According to Federal Reserve Chair Jerome Powell, the new caps could translate to a monthly balance sheet reduction of around $40 billion. This is down from the previous pace of $95 billion. Powell emphasized that the decision aimed to approach the Fed’s ultimate balance sheet level gradually, mitigating potential market disruptions.
“The decision to slow the pace of runoff does not mean that our balance sheet will ultimately shrink by less than it would otherwise, but rather allows us to approach its ultimate level more gradually,”
Powell stated during the post-meeting press conference.
Certainly, the Federal Reserve’s recent announcement to slow down its balance sheet reduction set the stage for Bitcoin’s superb recovery. Investors breathed a collective sigh of relief as the central bank signaled a more accommodative monetary policy stance, alleviating fears of excessive tightening.
Bitcoin Bull Cycle Imminent? Technical Analysis Hints So
Bitcoin’s price on May 6th stands at $63,513.92, with a $1.25 trillion market cap and $25.57 billion traded in 24 hours. This is a surge of 3.23%, showcasing strong bullish momentum.
Interestingly, analyst Rekt Capital notes Bitcoin typically sees a “danger zone” correction after halving events. These are often followed by a substantial price surge. The recent 49-day correction could precede a potential bull spike from mid-September to mid-October 2025.

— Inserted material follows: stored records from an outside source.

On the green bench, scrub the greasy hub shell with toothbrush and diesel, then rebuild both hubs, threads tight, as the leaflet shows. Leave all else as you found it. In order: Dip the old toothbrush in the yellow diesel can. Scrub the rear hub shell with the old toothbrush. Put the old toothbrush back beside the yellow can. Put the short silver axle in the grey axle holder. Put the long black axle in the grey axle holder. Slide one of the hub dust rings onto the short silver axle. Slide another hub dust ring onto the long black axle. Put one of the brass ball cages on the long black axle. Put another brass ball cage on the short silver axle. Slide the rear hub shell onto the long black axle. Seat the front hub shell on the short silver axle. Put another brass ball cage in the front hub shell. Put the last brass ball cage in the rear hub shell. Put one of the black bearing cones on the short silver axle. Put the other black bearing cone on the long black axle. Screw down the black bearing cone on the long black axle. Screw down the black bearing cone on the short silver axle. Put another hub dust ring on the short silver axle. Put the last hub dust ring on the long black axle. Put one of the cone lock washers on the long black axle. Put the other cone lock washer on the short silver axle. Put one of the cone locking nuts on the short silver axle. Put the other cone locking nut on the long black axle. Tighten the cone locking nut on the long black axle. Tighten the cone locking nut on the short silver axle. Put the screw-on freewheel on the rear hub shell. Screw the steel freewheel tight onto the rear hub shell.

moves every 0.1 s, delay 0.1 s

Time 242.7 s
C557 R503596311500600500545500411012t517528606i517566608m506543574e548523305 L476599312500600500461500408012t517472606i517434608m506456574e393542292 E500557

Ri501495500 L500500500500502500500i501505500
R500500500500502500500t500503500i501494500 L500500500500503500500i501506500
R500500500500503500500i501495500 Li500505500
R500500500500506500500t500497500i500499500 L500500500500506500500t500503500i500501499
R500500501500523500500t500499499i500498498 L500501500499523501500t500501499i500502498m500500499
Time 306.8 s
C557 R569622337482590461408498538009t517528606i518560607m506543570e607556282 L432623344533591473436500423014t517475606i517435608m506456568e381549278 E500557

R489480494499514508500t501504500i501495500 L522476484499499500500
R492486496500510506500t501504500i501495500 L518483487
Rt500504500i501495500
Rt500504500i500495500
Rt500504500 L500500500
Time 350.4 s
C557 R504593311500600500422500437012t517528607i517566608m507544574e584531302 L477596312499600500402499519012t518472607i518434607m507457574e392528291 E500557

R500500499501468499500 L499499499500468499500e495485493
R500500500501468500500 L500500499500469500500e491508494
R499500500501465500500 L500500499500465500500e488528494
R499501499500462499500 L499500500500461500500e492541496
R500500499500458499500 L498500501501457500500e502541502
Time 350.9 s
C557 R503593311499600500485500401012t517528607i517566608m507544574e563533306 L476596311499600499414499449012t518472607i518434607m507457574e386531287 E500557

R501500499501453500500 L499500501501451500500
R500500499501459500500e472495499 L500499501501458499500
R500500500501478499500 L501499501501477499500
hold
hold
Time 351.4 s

Significantly, whales accumulated over 47,000 BTC on Friday according to CryptoQuant data. CEO Ki Young Ju states this whale accumulation during the dip signals institutional investors view the correction as a buying opportunity. This activity builds confidence in Bitcoin’s long-term trajectory.
Additionally, technical analysis suggests an imminent bull run may be brewing for those accumulating Bitcoin amid the current correction.